Opinion
12CR88S
09-18-2012
Hon. Hugh B. Scott
Order
This matter is referred to the undersigned to hear and determine pretrial matters pursuant to 28 U.S.C. § 636 (b)(1)(A) and, pursuant to 28 U.S.C. § 636(b)(1)(B), to submit proposed findings of facts and recommendations for the disposition of any motion excepted by 28 U.S.C. § 636(b)(1)(A) (Docket No. 4).
The instant matter before the Court is defendant Jose Gonzalez' omnibus motion (Docket No. 11) which seeks the following relief: expert disclosure; disclosure of evidence under Federal Rules of Evidence 404(b); disclosure of Brady materials; preservation of agents' notes; make Federal Rule of Evidence 807 disclosure; make Federal Rule of Evidence 806 hearsay declarant disclosure; severance and separate trial; joinder in codefendant's motion (id.). Codefendant Luis Osorio joins in this motion (see text minute entry, July 6, 2012), thus this omnibus motion will be deemed a joint motion. Osorio moved for a Daubert hearing as to the DNA that was used to establish Osorio's possession of the weapons at issue in this case (Docket No. 15); Gonzalez also joined in this Daubert hearing motion (see text minute entry, July 6, 2012). This Daubert issue will be considered in a separate Order.
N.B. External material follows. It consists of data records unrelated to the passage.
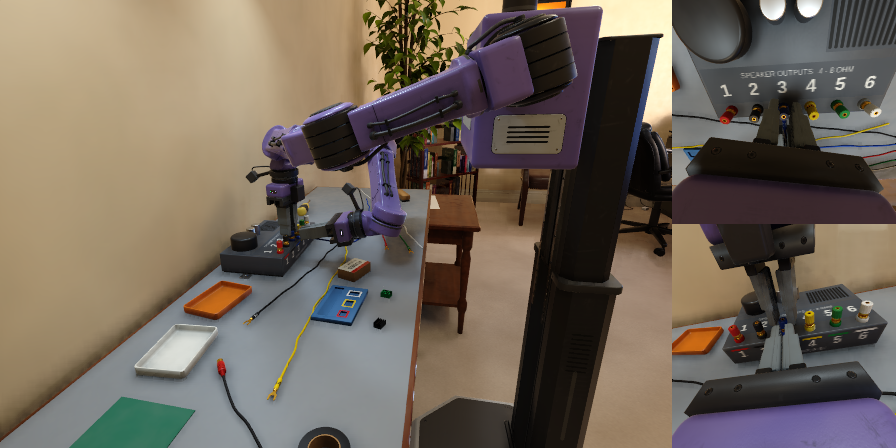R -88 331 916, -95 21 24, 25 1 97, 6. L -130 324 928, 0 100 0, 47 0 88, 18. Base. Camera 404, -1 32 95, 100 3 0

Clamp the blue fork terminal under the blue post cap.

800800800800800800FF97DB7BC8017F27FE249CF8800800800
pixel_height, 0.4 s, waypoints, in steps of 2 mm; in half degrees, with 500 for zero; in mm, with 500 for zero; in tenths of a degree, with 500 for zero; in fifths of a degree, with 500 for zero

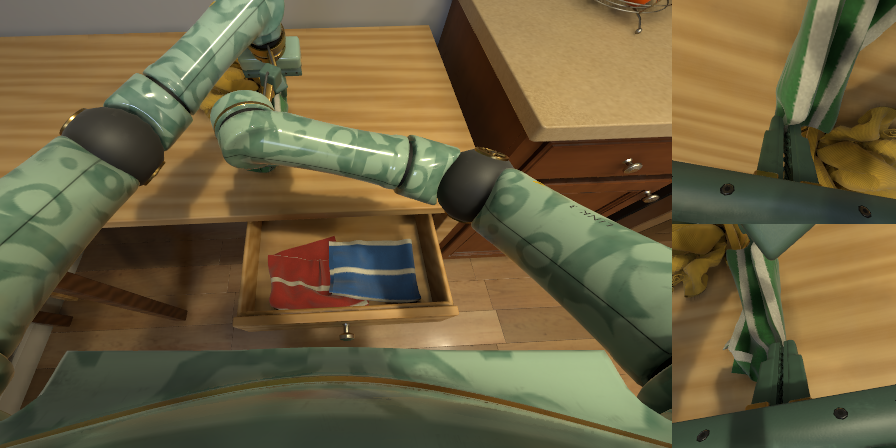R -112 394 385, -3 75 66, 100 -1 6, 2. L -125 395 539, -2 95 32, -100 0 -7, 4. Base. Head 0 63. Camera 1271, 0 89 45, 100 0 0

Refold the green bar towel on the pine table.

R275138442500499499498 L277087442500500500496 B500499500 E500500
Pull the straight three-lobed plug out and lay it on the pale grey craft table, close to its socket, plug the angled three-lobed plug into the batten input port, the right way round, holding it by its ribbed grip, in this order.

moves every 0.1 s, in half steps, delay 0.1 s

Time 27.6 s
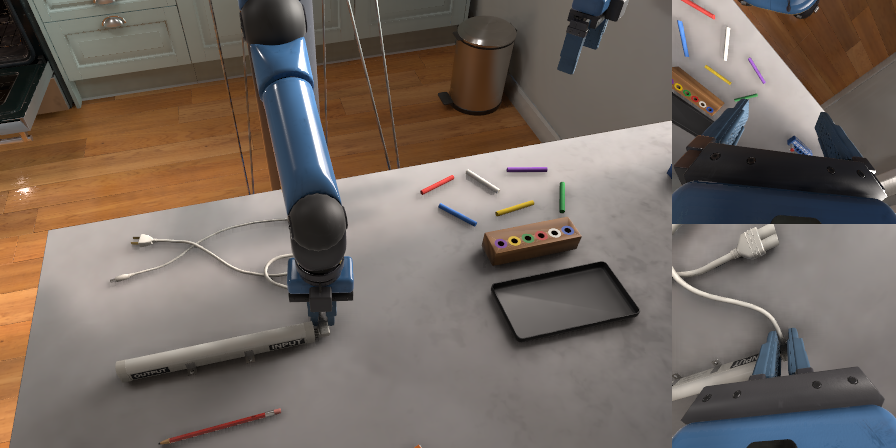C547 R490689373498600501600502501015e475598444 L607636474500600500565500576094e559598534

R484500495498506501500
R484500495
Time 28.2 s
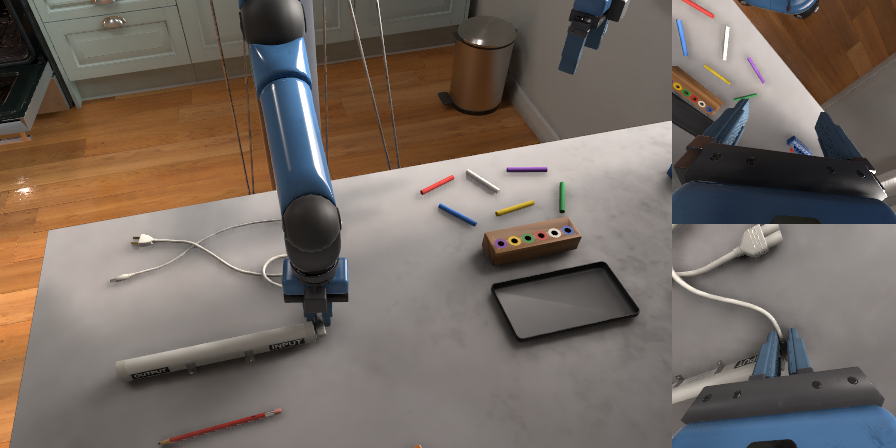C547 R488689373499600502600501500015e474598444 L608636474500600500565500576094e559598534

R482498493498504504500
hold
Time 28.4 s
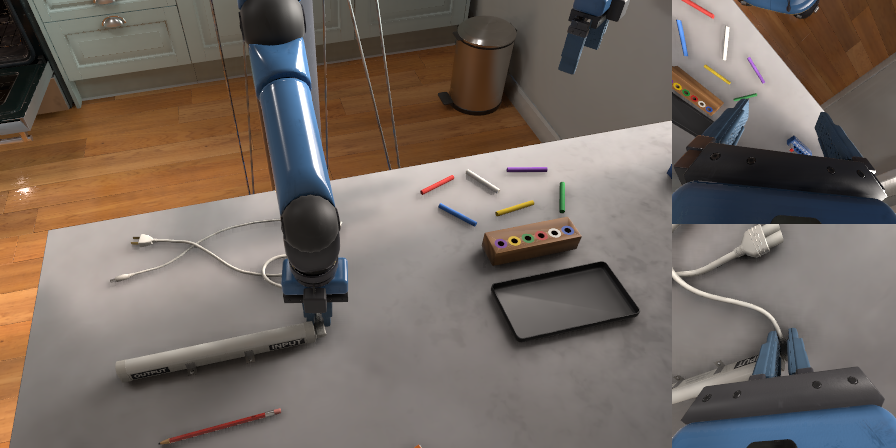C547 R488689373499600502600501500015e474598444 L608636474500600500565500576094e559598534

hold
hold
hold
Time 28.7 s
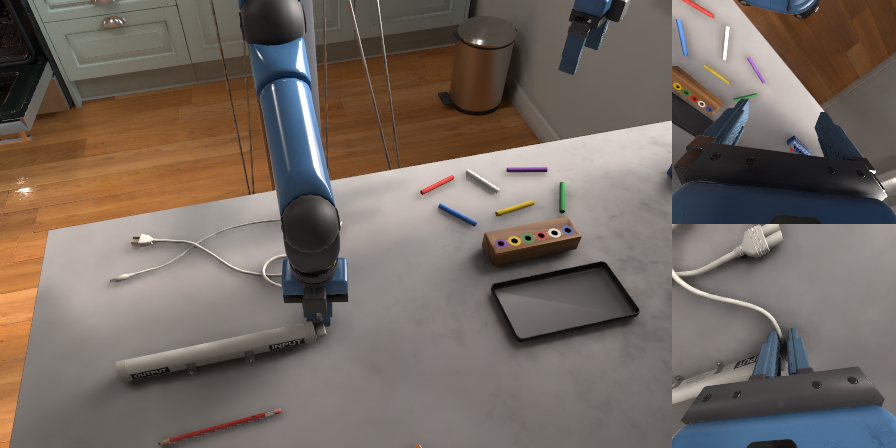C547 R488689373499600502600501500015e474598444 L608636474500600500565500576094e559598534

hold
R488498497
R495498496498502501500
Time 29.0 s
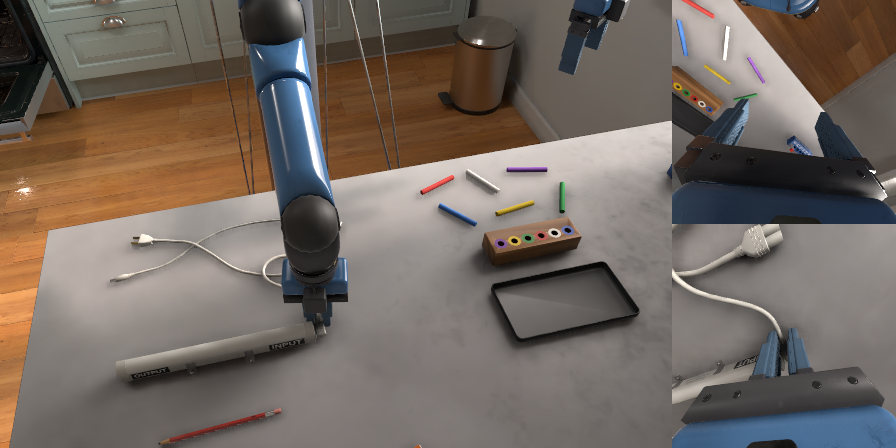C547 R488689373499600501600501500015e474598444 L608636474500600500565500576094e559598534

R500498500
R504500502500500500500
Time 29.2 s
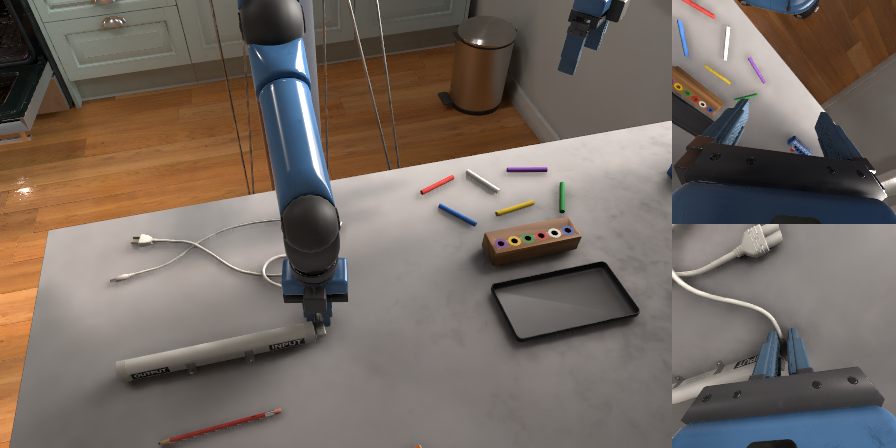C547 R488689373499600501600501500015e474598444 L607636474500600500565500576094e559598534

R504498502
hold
The Government has filed responding papers (Docket No. 14, Gov't Response), also seeking reciprocal discovery (id. at 11-12), and oral argument was heard on August 20, 2012 (text minute entry, Aug. 20, 2012). Also argued was Osorio's motion for a Daubert hearing (id.)and this Court had reserved decision on both motions. Then Osorio filed additional, supplemental papers on his motion (Docket No. 18). This Court granted the Government leave to respond to them by September 18, 2012, and the Daubert motion would be deemed submitted on September 18, 2012 (Docket No. 19).
BACKGROUND
Defendants are charged with several counts of felon in possession of firearms and ammunition, in violation of 18 U.S.C. §§ 922(g)(1), 924(a)(2); possession of a short-barreled shotgun, in violation of I.R.C. §§ 5822, 5845(a), (1), 5861(c), 5871, and 18 U.S.C. § 2; possession of unregistered short-barreled shotgun, in violation of I.R.C. §§ 5841, 5845(a), 5861, and 18 U.S.C. § 2; possession of a defaced firearm, in violation of 18 U.S.C. §§ 922(k), 924(a)(2), 2, with forfeiture allegations (Docket No. 3, Indict.). This stems from defendants alleged possession of a Mossberg Model 500A 12-gauge shotgun and 12-gauge shells on December 14, 2011.
DISCUSSION
I. Expert Disclosure
Defendants concede that the Government produced initial, general discovery during its voluntary discovery (Docket No. 11, Gonzalez Atty. Affirm. ¶ 4). Defendants nevertheless now move for Rule 16 expert disclosure from the Government (id. ¶¶ 5-6). The Government agrees to comply with Rule 16(a)(1)(G) and produce its expert disclosure as ordered by this Court. The Government is to provide expert disclosure pursuant to the Final Pretrial Order of the trial judge. II. Federal Rules of Evidence 404(b) Disclosure
Defendants next seek Federal Rule of Evidence 404(b) evidence (Docket No. 11, Gonzalez Atty. Affirm. ¶¶ 7-8). The Government replies that it will advise defendants of its intent to use such evidence at the time it produces Jencks Act materials (Docket No. 14, Gov't Response at 8), noting that Gonzalez has full knowledge of his criminal history and the Government intends to use whatever convictions this Court deems to be admissible to attack Gonzalez' credibility if he testifies (id. at 8-9). This notice and its timing are sufficient. III. Brady Materials
Defendants have requested that the Government disclose all materials potentially favorable to them, including information to be used for the impeachment of the Government's witnesses, as required under Brady v. Maryland, 373 U.S. 83 (1963), Giglio v. United States, 405 U.S. 105 (1979), and their progeny (Docket No. 11, Gonzalez Atty. Affirm. ¶¶ 9-18). Brady material, as those cases have come to define it, includes all evidence which may be favorable to the defendant and material to the issue of guilt or punishment. Such evidence includes "[a]ny and all records and/or information which might be helpful or useful to the defense in impeaching ... [and] [a]ny and all records and information revealing prior misconduct ... attributed to the [Government's] witness," United States v. Kiszewski, 877 F.2d 210 (2d Cir. 1989).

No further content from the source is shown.